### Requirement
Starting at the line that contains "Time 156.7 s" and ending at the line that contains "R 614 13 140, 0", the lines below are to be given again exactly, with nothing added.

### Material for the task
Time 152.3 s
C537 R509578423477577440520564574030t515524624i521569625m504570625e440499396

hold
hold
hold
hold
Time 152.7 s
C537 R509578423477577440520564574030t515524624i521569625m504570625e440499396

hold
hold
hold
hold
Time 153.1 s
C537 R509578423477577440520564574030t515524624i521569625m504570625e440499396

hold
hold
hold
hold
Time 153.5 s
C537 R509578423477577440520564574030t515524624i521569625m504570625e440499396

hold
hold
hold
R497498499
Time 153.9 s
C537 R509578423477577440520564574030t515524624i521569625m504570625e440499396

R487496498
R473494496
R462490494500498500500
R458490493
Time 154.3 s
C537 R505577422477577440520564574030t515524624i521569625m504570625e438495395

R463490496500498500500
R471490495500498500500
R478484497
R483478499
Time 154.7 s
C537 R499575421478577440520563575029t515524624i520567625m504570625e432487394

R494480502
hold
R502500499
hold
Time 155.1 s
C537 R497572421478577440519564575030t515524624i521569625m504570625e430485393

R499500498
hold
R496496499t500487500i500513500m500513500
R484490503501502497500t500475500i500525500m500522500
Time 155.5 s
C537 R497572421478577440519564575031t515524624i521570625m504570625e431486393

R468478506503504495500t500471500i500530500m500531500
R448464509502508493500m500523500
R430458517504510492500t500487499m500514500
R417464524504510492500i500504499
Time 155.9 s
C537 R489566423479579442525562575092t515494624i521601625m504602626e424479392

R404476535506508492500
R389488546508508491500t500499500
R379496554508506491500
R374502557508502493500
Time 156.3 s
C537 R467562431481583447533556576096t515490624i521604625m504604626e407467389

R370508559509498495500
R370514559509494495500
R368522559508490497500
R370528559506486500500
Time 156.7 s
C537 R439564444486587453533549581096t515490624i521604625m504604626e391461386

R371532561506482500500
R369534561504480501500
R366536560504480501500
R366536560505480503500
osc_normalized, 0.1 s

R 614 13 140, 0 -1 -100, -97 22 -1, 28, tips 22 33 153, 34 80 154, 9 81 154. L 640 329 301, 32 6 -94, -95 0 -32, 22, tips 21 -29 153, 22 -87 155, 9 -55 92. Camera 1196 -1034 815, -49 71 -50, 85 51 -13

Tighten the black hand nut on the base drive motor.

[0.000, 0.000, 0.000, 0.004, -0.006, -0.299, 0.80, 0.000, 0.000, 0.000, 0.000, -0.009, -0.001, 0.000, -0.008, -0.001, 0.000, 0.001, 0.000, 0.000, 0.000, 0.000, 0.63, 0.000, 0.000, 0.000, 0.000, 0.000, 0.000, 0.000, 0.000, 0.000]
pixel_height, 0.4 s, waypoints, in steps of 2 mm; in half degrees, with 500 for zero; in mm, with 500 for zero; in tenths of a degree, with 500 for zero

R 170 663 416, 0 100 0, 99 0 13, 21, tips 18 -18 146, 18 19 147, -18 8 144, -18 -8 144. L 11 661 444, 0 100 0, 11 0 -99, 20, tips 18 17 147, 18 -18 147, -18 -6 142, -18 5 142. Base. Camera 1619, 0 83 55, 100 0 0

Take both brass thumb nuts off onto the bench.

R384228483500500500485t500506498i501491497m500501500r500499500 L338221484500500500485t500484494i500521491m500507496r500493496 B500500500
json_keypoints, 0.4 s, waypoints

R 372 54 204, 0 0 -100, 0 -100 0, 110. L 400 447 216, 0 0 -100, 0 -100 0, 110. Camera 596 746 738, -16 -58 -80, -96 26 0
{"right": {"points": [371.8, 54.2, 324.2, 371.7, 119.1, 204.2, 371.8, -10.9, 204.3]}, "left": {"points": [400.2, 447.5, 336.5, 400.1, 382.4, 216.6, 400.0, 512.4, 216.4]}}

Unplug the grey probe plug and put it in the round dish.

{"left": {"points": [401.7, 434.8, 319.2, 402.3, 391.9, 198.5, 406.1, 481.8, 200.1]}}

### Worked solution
Time 156.7 s
C537 R439564444486587453533549581096t515490624i521604625m504604626e391461386

R371532561506482500500
R369534561504480501500
R366536560504480501500
R366536560505480503500
osc_normalized, 0.1 s

R 614 13 140, 0 -1 -100, -97 22 -1, 28, tips 22 33 153, 34 80 154, 9 81 154. L 640 329 301, 32 6 -94, -95 0 -32, 22, tips 21 -29 153, 22 -87 155, 9 -55 92. Camera 1196 -1034 815, -49 71 -50, 85 51 -13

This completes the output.